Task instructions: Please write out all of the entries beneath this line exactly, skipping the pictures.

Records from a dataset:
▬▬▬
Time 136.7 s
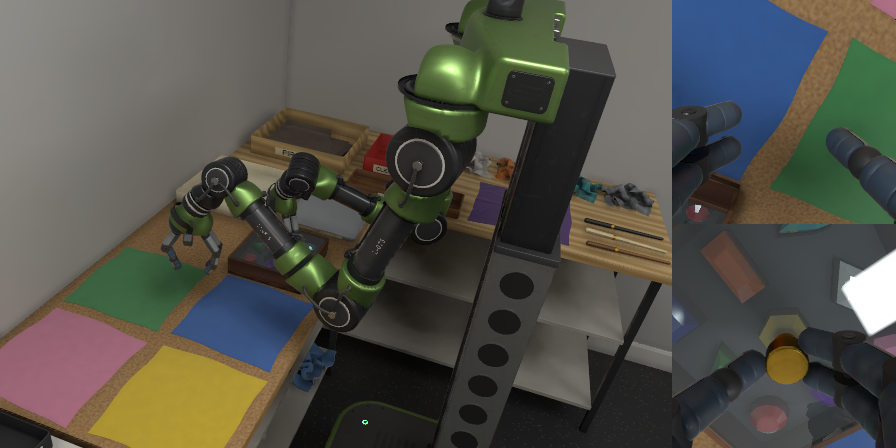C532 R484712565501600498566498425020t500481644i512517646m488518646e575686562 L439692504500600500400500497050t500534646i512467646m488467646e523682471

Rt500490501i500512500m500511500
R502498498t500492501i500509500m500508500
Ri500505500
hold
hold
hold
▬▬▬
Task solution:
Time 136.7 s
C532 R484712565501600498566498425020t500481644i512517646m488518646e575686562 L439692504500600500400500497050t500534646i512467646m488467646e523682471

Rt500490501i500512500m500511500
R502498498t500492501i500509500m500508500
Ri500505500
hold
hold
hold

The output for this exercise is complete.